ZEPPELIN-44 Interpreter for Apache Flink #75

Leemoonsoo · 2015-05-18T03:32:53Z

Interpreter for Apache Flink.

Flink people helped a lot to write the interpreter. Thanks so much! Some codes are copied from Flink's development branch. Once Flink releases 0.9, copied code and snapshot repository configuration will be removed.

Build

if there're no options, by default it is building against flink 0.9.0-milestone-1.
With combination of Zeppelin, it is good idea to use 0.9-SNAPSHOT, because of it support .collect() that helps really a lot to get results data and display it on Zeppelin.

So, you might want to build in this way,

mvn package -Dflink.version=0.9-SNAPSHOT -DskipTests

Screenshot

jongyoul · 2015-05-18T04:13:23Z

@Leemoonsoo Wow, Does it work?

felixcheung · 2015-05-18T06:04:26Z

flink/src/main/java/org/apache/zeppelin/flink/FlinkIMain.java

+      }
+    }
+
+    // jarr up


Leemoonsoo · 2015-05-18T08:23:38Z

@jongyoul Yes it works!

rmetzger · 2015-05-18T08:34:42Z

I'm very excited to see Flink support in Zeppelin 👍

jongyoul · 2015-05-18T09:04:28Z

@Leemoonsoo Great!!

Leemoonsoo · 2015-05-21T04:35:35Z

This PR has some test using FlinkMiniCluster.
Tests are fine when i run them on my IDE.
But if i run them using maven, it fails. (CI is failing, too)

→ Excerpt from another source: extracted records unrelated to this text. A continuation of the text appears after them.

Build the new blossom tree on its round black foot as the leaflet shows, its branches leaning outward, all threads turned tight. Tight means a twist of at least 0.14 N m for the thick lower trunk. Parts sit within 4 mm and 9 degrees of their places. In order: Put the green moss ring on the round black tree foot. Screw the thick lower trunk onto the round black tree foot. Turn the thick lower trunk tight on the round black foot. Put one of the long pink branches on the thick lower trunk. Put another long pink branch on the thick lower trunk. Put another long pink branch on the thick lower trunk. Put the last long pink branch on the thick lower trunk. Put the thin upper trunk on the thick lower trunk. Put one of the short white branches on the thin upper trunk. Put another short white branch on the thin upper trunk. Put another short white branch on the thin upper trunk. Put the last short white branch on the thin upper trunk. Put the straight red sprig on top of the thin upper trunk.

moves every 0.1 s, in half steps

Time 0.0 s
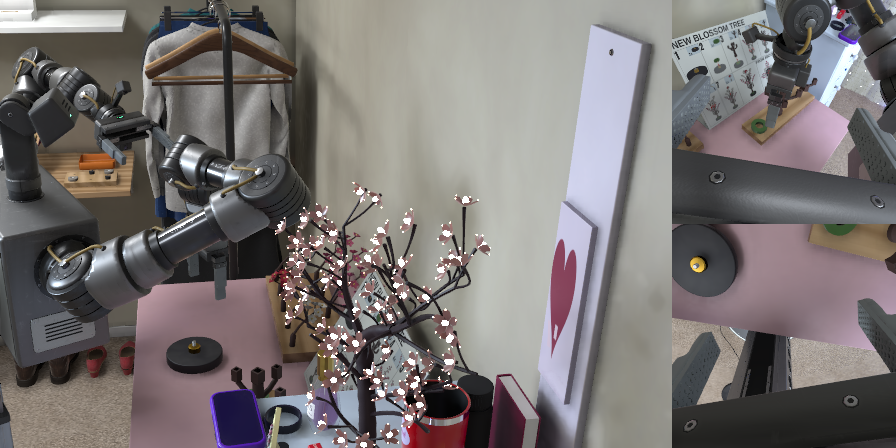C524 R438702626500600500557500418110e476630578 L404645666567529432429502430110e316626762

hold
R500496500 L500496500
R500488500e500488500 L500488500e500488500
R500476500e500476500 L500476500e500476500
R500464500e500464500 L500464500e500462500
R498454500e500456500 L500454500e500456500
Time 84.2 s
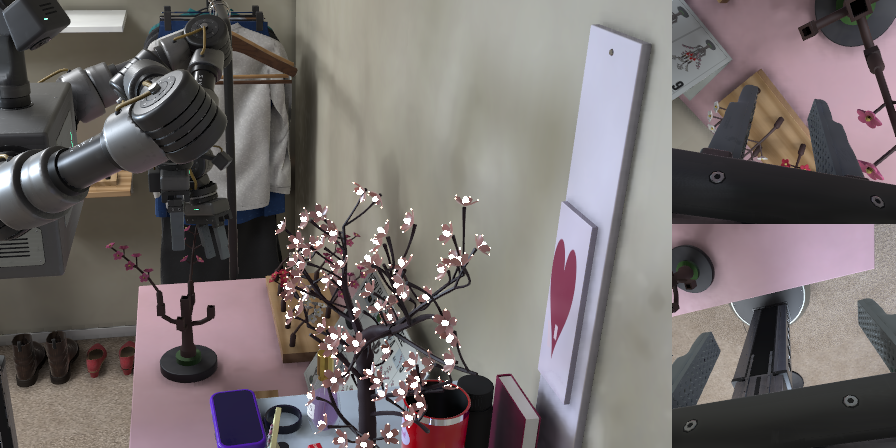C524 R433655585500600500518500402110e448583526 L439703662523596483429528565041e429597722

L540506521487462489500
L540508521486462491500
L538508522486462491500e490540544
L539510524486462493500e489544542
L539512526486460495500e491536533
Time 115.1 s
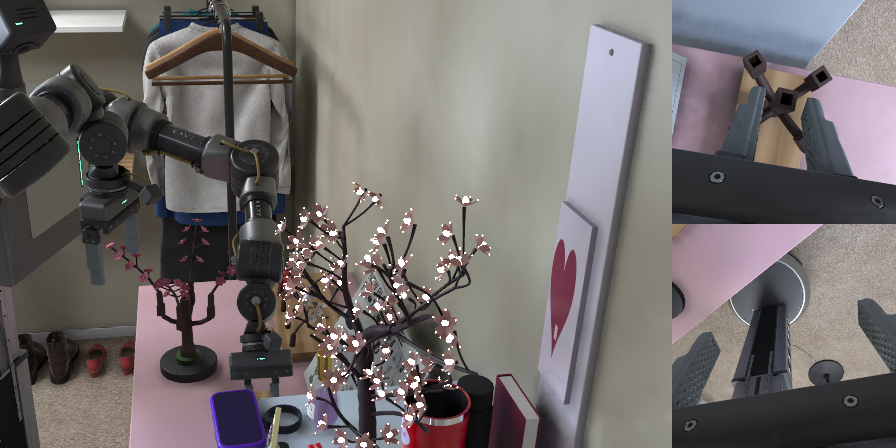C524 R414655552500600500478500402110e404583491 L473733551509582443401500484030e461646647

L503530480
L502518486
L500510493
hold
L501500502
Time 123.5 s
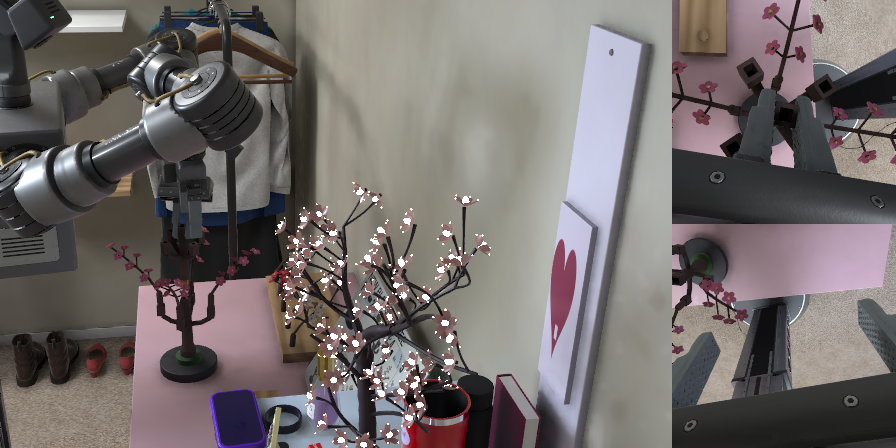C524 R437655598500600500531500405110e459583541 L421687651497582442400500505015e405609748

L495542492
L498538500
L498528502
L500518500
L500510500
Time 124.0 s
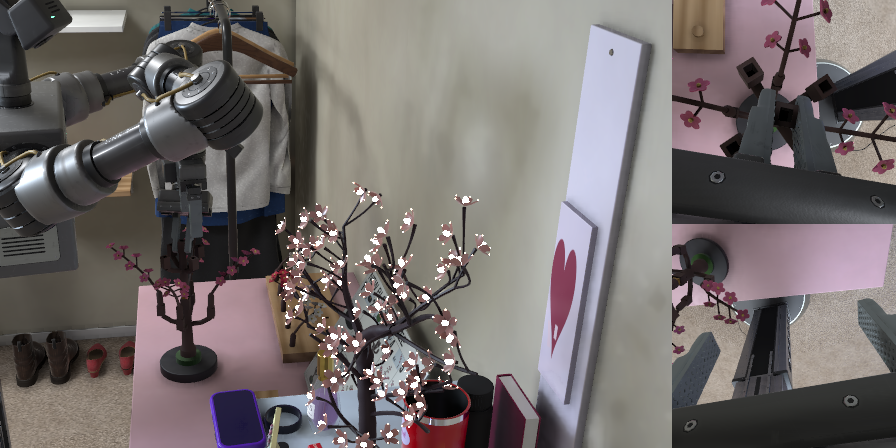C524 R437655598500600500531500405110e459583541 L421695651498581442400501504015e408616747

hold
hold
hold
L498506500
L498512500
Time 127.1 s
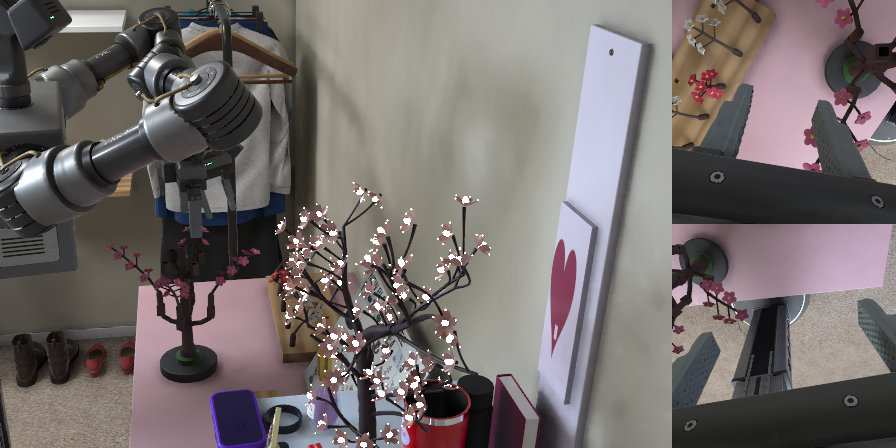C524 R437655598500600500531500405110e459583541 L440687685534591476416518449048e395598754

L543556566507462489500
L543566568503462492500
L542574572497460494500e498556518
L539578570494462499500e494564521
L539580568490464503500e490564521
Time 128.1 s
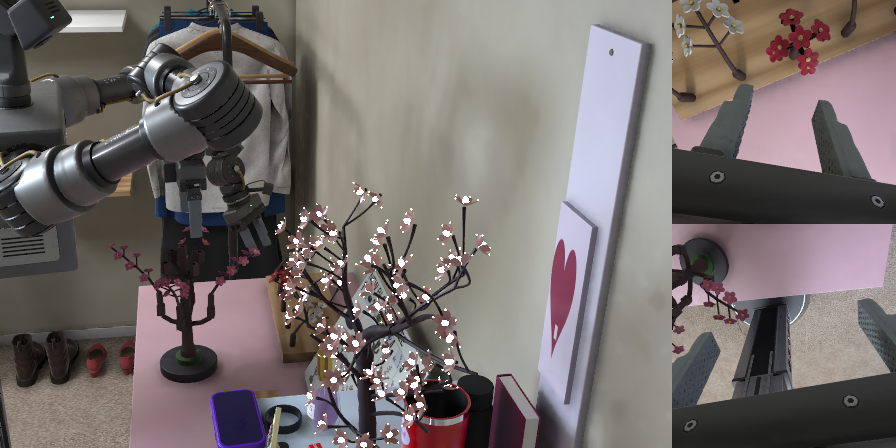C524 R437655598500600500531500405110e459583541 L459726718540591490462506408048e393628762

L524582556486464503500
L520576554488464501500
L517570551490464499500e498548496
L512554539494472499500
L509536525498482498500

I think everything is ready, except for this test failure. Any advice is very appreciated.
here's failure message

-------------------------------------------------------
 T E S T S
-------------------------------------------------------
Running org.apache.zeppelin.flink.FlinkInterpreterTest
SLF4J: Class path contains multiple SLF4J bindings.
SLF4J: Found binding in [jar:file:/home/travis/.m2/repository/org/slf4j/slf4j-log4j12/1.7.10/slf4j-log4j12-1.7.10.jar!/org/slf4j/impl/StaticLoggerBinder.class]
SLF4J: Found binding in [jar:file:/home/travis/build/apache/incubator-zeppelin/zeppelin-interpreter/target/lib/slf4j-log4j12-1.7.10.jar!/org/slf4j/impl/StaticLoggerBinder.class]
SLF4J: See http://www.slf4j.org/codes.html#multiple_bindings for an explanation.
SLF4J: Actual binding is of type [org.slf4j.impl.Log4jLoggerFactory]
Tests run: 1, Failures: 0, Errors: 1, Skipped: 0, Time elapsed: 106.131 sec <<< FAILURE! - in org.apache.zeppelin.flink.FlinkInterpreterTest
org.apache.zeppelin.flink.FlinkInterpreterTest  Time elapsed: 106.131 sec  <<< ERROR!
java.util.concurrent.TimeoutException: Futures timed out after [100000 milliseconds]
    at scala.concurrent.impl.Promise$DefaultPromise.ready(Promise.scala:219)
    at scala.concurrent.impl.Promise$DefaultPromise.result(Promise.scala:223)
    at scala.concurrent.Await$$anonfun$result$1.apply(package.scala:107)
    at scala.concurrent.BlockContext$DefaultBlockContext$.blockOn(BlockContext.scala:53)
    at scala.concurrent.Await$.result(package.scala:107)
    at akka.remote.Remoting.start(Remoting.scala:180)
    at akka.remote.RemoteActorRefProvider.init(RemoteActorRefProvider.scala:184)
    at akka.actor.ActorSystemImpl.liftedTree2$1(ActorSystem.scala:619)
    at akka.actor.ActorSystemImpl._start$lzycompute(ActorSystem.scala:616)
    at akka.actor.ActorSystemImpl._start(ActorSystem.scala:616)
    at akka.actor.ActorSystemImpl.start(ActorSystem.scala:633)
    at akka.actor.ActorSystem$.apply(ActorSystem.scala:142)
    at akka.actor.ActorSystem$.apply(ActorSystem.scala:119)
    at akka.actor.ActorSystem$.create(ActorSystem.scala:67)
    at org.apache.flink.runtime.akka.AkkaUtils$.createActorSystem(AkkaUtils.scala:82)
    at org.apache.flink.runtime.minicluster.FlinkMiniCluster.startJobManagerActorSystem(FlinkMiniCluster.scala:105)
    at org.apache.flink.runtime.minicluster.FlinkMiniCluster.<init>(FlinkMiniCluster.scala:61)
    at org.apache.flink.runtime.minicluster.LocalFlinkMiniCluster.<init>(LocalFlinkMiniCluster.scala:44)
    at org.apache.zeppelin.flink.FlinkInterpreter.startFlinkMiniCluster(FlinkInterpreter.java:297)
    at org.apache.zeppelin.flink.FlinkInterpreter.initializeFlinkEnv(FlinkInterpreter.java:152)
    at org.apache.zeppelin.flink.FlinkInterpreter.open(FlinkInterpreter.java:115)
    at org.apache.zeppelin.flink.FlinkInterpreterTest.setUp(FlinkInterpreterTest.java:40)


Results :

Tests in error: 
  FlinkInterpreterTest.setUp:40 Â» Timeout Futures timed out after [100000 millis...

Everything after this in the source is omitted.